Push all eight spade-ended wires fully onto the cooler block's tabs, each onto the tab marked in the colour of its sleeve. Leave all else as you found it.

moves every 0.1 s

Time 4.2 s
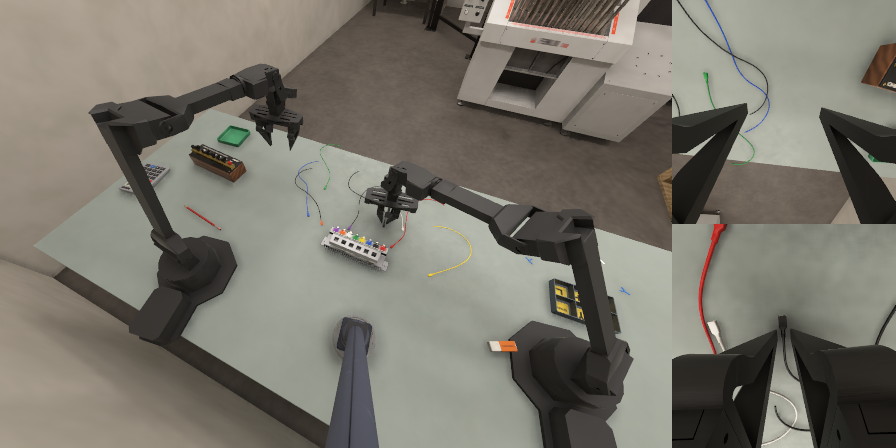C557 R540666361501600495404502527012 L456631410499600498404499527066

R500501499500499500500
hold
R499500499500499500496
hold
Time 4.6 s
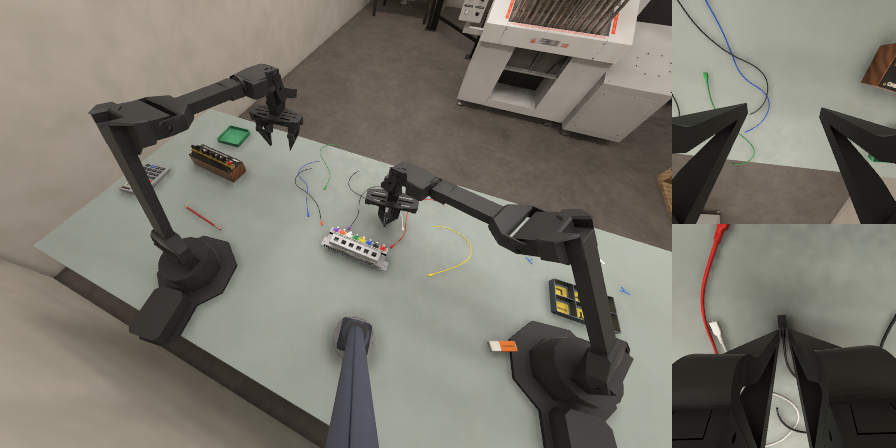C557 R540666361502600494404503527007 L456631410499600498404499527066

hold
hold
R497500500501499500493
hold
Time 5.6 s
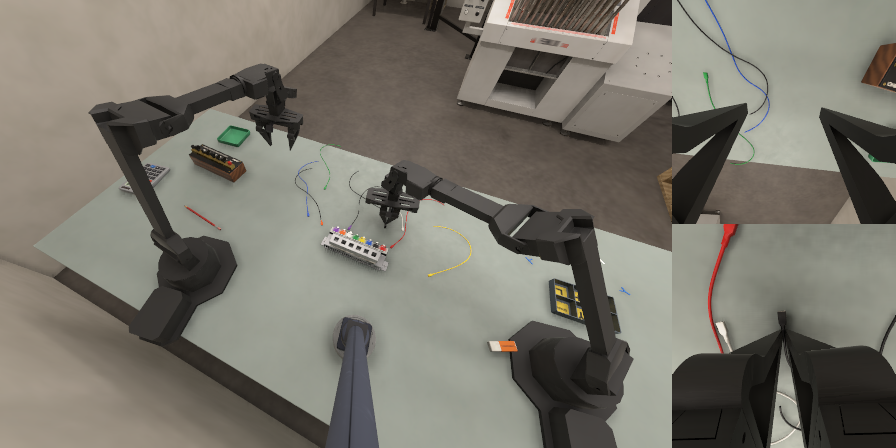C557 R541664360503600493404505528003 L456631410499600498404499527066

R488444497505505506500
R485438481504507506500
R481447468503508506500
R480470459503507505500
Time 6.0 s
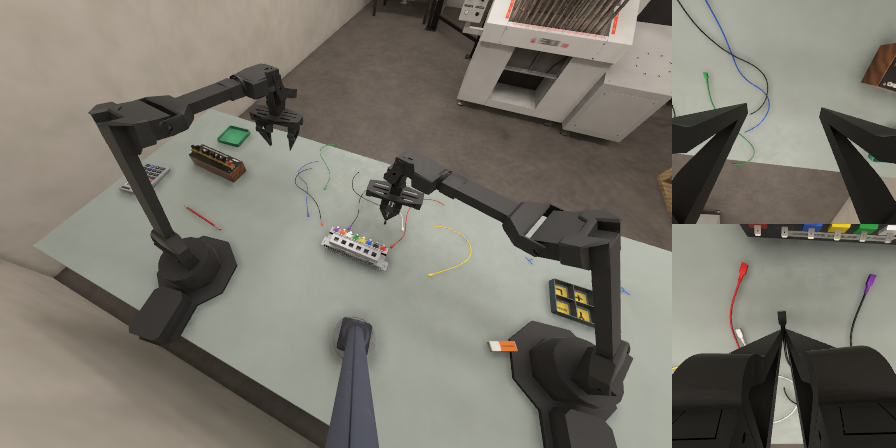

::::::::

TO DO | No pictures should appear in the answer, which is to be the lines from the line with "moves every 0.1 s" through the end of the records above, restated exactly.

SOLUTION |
moves every 0.1 s

Time 4.2 s
C557 R540666361501600495404502527012 L456631410499600498404499527066

R500501499500499500500
hold
R499500499500499500496
hold
Time 4.6 s
C557 R540666361502600494404503527007 L456631410499600498404499527066

hold
hold
R497500500501499500493
hold
Time 5.6 s
C557 R541664360503600493404505528003 L456631410499600498404499527066

R488444497505505506500
R485438481504507506500
R481447468503508506500
R480470459503507505500
Time 6.0 s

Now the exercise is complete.